39. Eliminate or reduce tax disincentives to housing growth.

40. We call on the Federal Government to implement an Urban, Rural and Northern Indigenous Housing Strategy.

41. Funding for pilot projects that create innovative pathways to homeownership, for Black, Indigenous, and marginalized people and first-generation homeowners.

42. Provide provincial and federal loan guarantees for purpose-built rental, affordable rental and affordable ownership projects.

Support and incentivize scaling up housing supply

Invest in municipal infrastructure

43. Enable municipalities, subject to adverse external economic events, to withdraw infrastructure allocations from any permitted projects where construction has not been initiated within three years of build permits being issued.

44. Work with municipalities to develop and implement a municipal services corporation utility model for water and wastewater under which the municipal corporation would borrow and amortize costs among customers instead of using Development Charges.

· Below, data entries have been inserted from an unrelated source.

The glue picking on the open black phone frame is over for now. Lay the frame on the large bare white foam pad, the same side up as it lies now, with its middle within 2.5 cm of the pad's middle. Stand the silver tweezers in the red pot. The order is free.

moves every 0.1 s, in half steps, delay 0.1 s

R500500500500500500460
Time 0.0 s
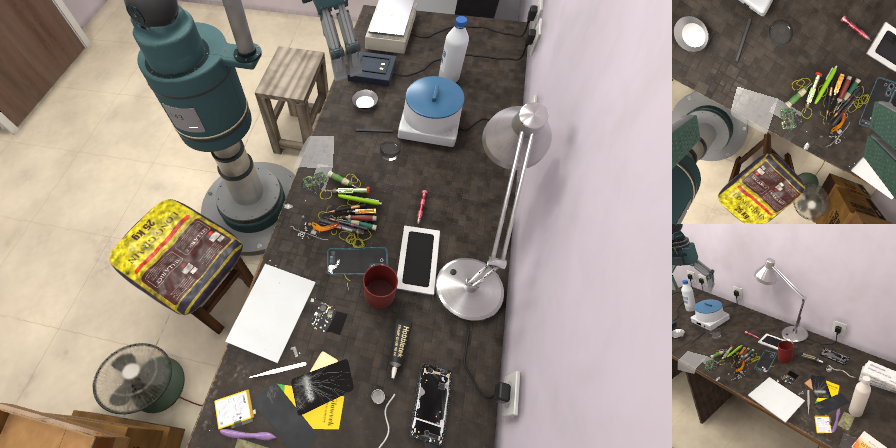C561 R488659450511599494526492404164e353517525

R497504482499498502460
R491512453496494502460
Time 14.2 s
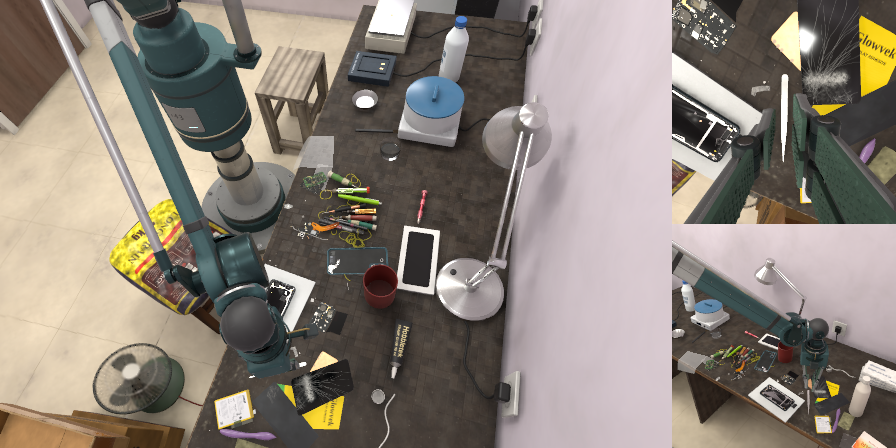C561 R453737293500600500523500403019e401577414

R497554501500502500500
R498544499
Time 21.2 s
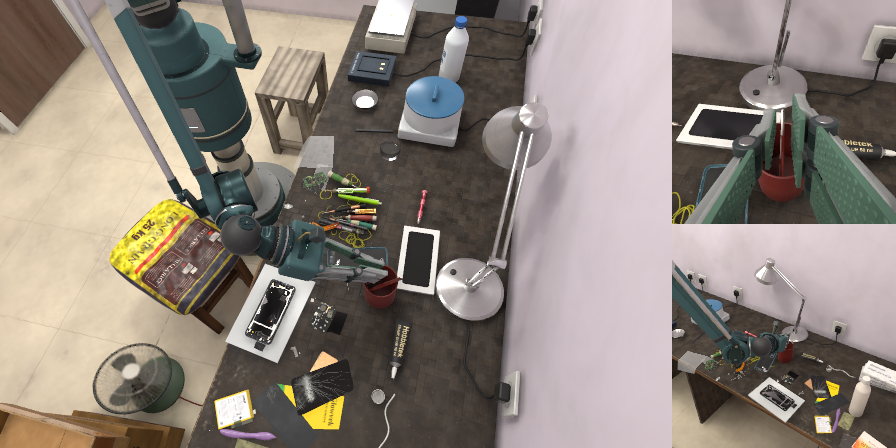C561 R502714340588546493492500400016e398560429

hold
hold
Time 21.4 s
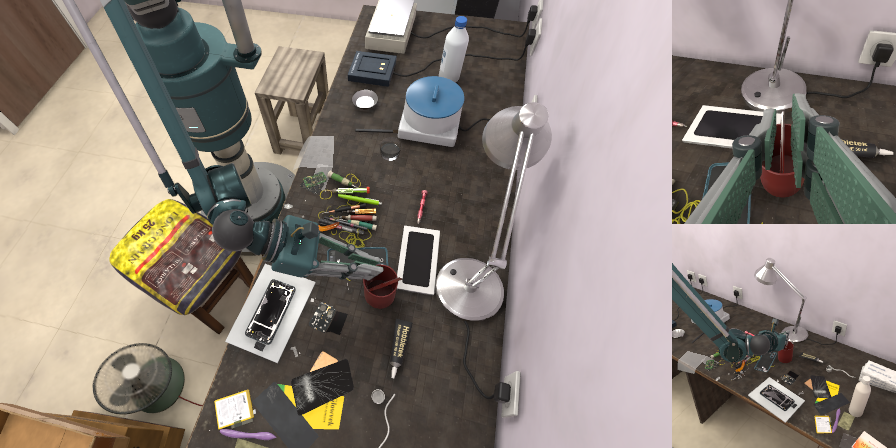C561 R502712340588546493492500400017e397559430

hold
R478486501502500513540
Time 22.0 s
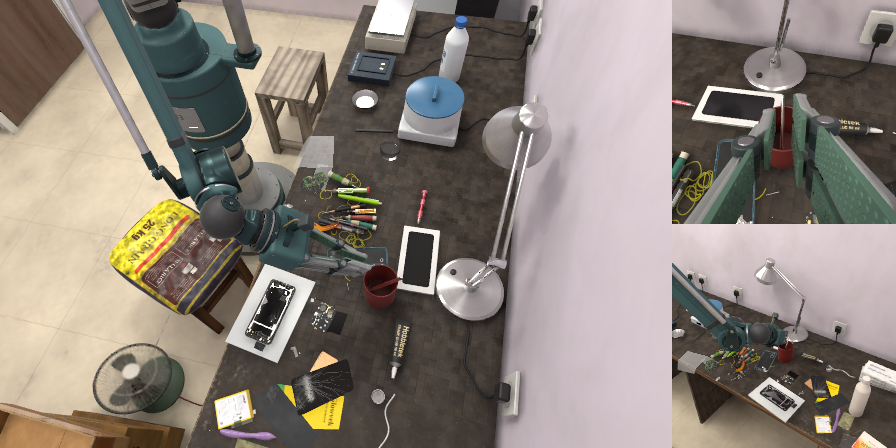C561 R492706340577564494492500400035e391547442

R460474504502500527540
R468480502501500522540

Create the Labour Force to meet the housing supply need

45. Improve funding for colleges, trade schools, and apprenticeships, encourage and incentivize municipalities, unions and employers to provide more on-the-job training.

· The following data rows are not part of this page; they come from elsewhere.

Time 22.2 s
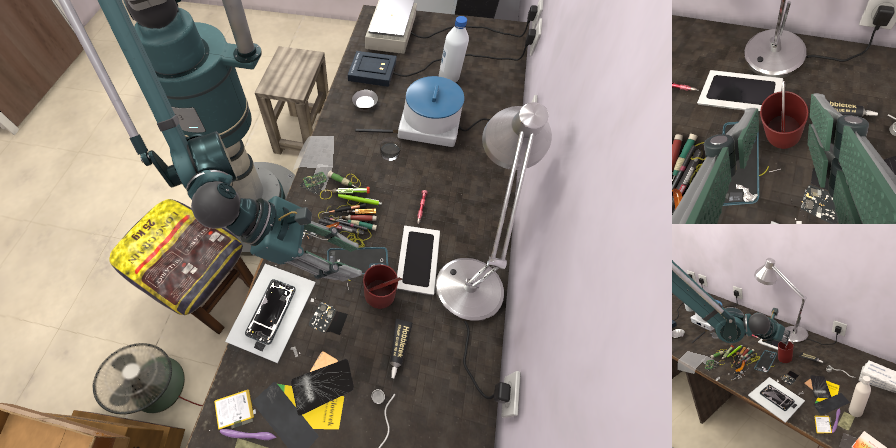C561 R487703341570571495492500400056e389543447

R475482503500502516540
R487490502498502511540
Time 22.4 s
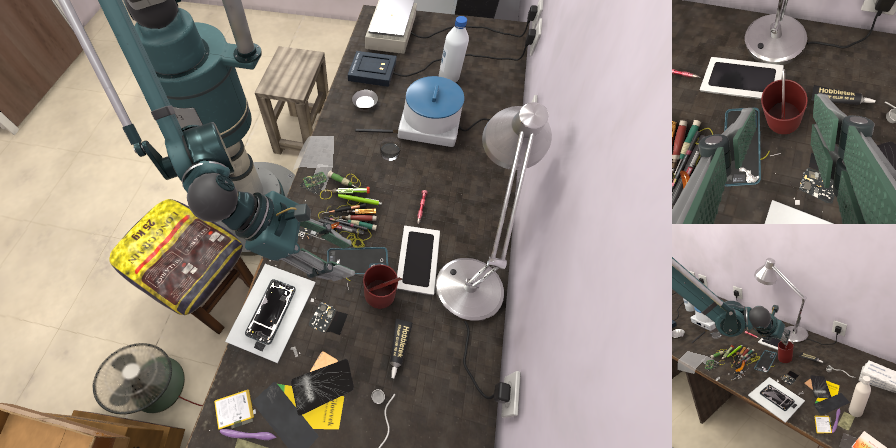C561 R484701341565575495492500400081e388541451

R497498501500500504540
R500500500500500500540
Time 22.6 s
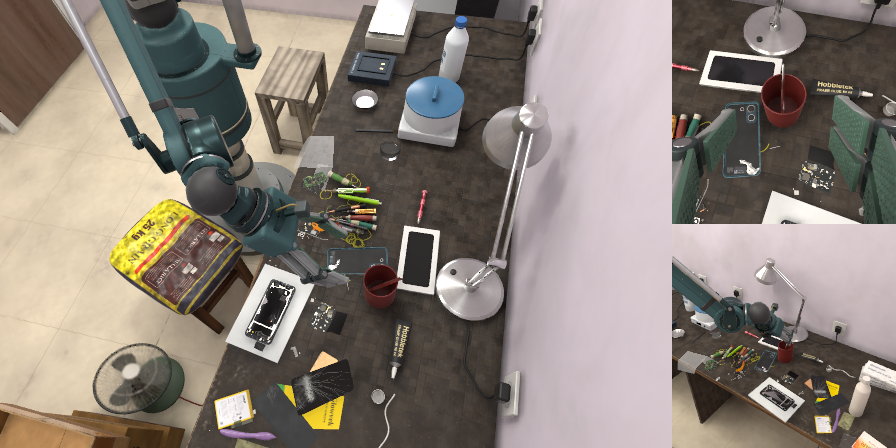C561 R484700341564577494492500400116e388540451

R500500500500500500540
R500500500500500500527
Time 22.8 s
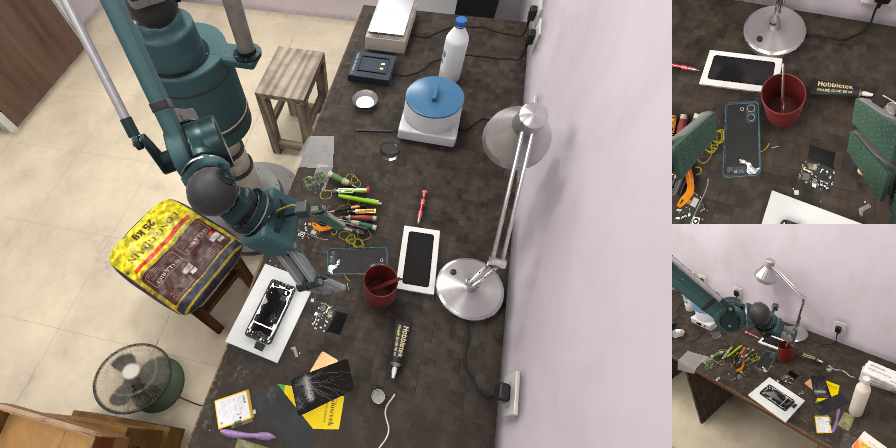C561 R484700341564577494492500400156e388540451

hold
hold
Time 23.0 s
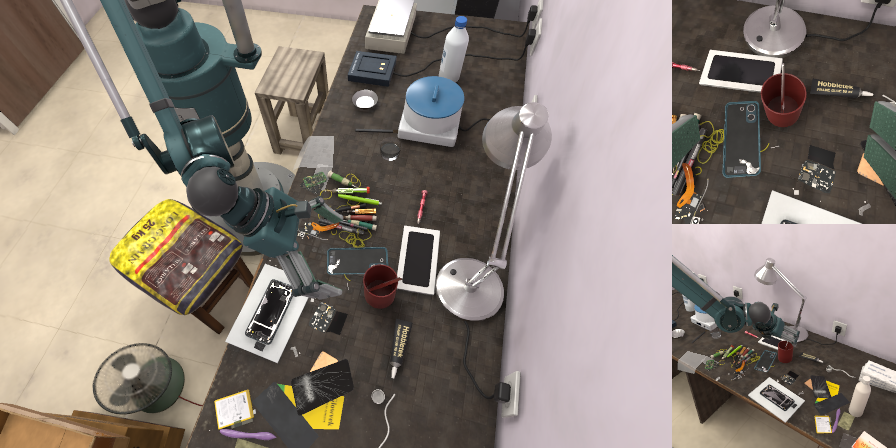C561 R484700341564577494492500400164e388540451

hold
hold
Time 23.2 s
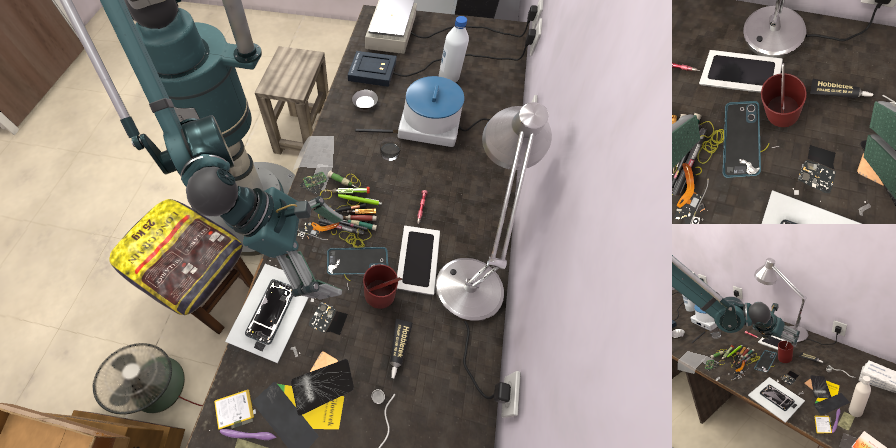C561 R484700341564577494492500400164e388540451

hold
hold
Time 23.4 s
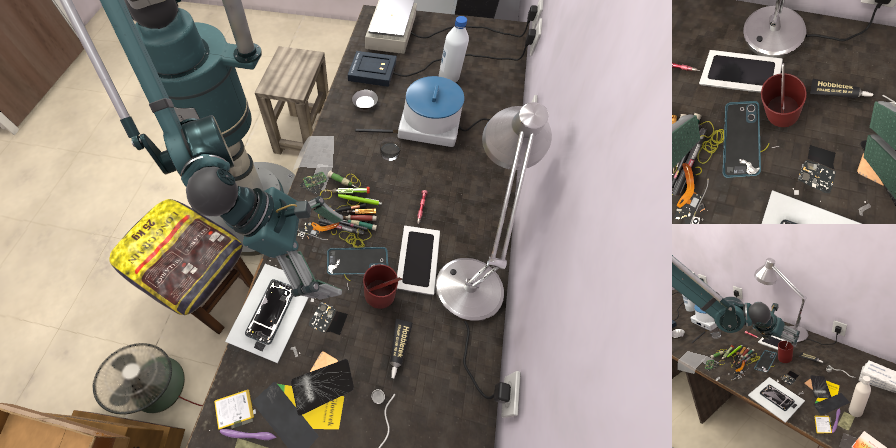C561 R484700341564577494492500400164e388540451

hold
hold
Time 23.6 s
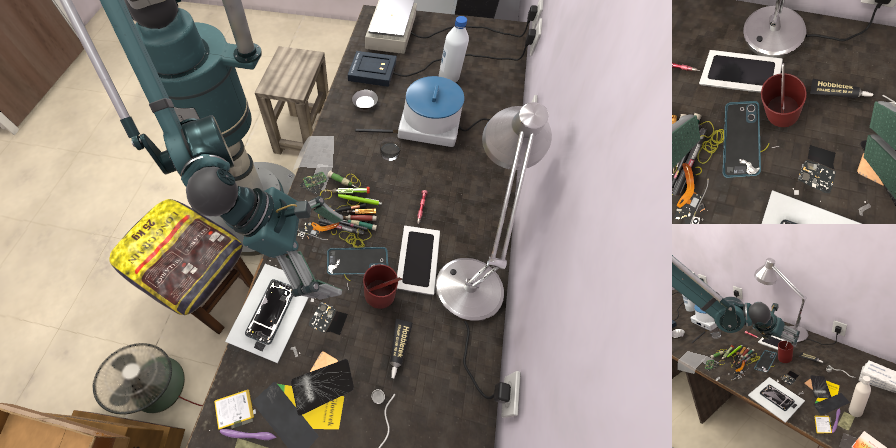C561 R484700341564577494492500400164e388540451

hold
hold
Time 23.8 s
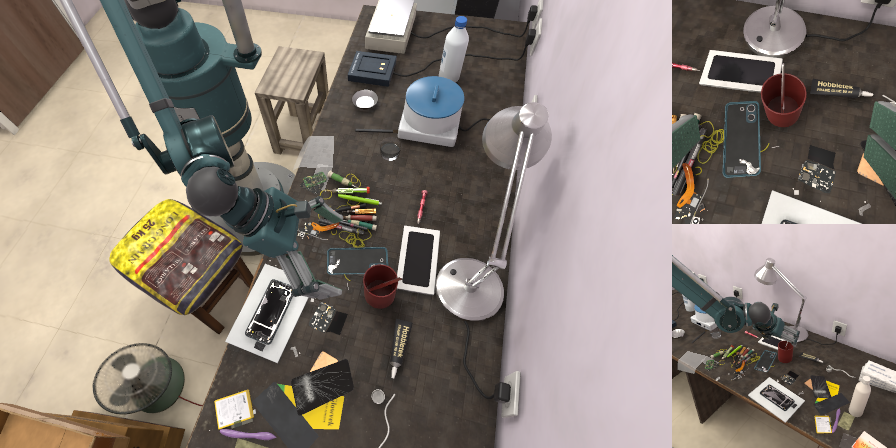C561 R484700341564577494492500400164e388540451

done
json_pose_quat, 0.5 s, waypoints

46. Undertake multi-stakeholder education program to promote skilled trades.

47. Recommend that the federal and provincial government prioritize skilled trades and adjust the immigration points system to strongly favour needed trades and expedite immigration status for these workers and encourage the federal government to increase from 9,000 to 20,000 the number of immigrants admitted through Ontario’s program.

Create a large Ontario Housing Delivery Fund to align efforts and incent new housing supply

48. The Ontario government should establish a large “Ontario Housing Delivery Fund” and encourage the federal government to match funding. This fund should reward: a) Annual housing growth that meets or exceeds provincial targets b) Reductions in total approval times for new housing c) The speedy removal of exclusionary zoning practices

49. Reduction in funding to municipalities that fail to meet provincial housing growth and approval timeline targets.

Sustain focus, measure, monitor, improve

50. Fund the adoption of consistent municipal e-permitting systems and encourage the federal government to match funding. Fund the development of common data architecture standards across municipalities and provincial agencies and require municipalities to provide their zoning bylaws with open data standards. Set an implementation goal of 2025 and make funding conditional on established targets.

51. Require municipalities and the provincial governments to use the Ministry of Finance population projections as the basis for housing need analysis and related land use requirements.

52. Resume reporting on housing data and require consistent municipal reporting, enforcing compliance as a requirement for accessing programs under the Ontario Housing Delivery Fund.

53. Report each year at the municipal and provincial level on any gap between demand supply by housing type and location, and make underlying data freely available to the public.

54. Empower the Deputy Minister of Municipal Affairs and Housing to lead an all government committee that meets weekly to ensure our remaining recommendations and any other productive ideas are implemented.

55. Commit to evaluate these recommendations for the next three years with public reporting on progress.